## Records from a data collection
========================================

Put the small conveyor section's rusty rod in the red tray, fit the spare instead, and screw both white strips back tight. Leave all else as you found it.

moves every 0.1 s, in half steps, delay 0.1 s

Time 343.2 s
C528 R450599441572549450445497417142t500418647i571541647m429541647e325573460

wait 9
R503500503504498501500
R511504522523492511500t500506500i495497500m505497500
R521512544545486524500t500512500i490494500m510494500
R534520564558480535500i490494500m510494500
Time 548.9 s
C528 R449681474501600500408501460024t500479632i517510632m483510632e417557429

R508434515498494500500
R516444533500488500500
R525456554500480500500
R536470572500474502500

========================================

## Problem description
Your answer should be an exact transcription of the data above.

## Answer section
Put the small conveyor section's rusty rod in the red tray, fit the spare instead, and screw both white strips back tight. Leave all else as you found it.

moves every 0.1 s, in half steps, delay 0.1 s

Time 343.2 s
C528 R450599441572549450445497417142t500418647i571541647m429541647e325573460

wait 9
R503500503504498501500
R511504522523492511500t500506500i495497500m505497500
R521512544545486524500t500512500i490494500m510494500
R534520564558480535500i490494500m510494500
Time 548.9 s
C528 R449681474501600500408501460024t500479632i517510632m483510632e417557429

R508434515498494500500
R516444533500488500500
R525456554500480500500
R536470572500474502500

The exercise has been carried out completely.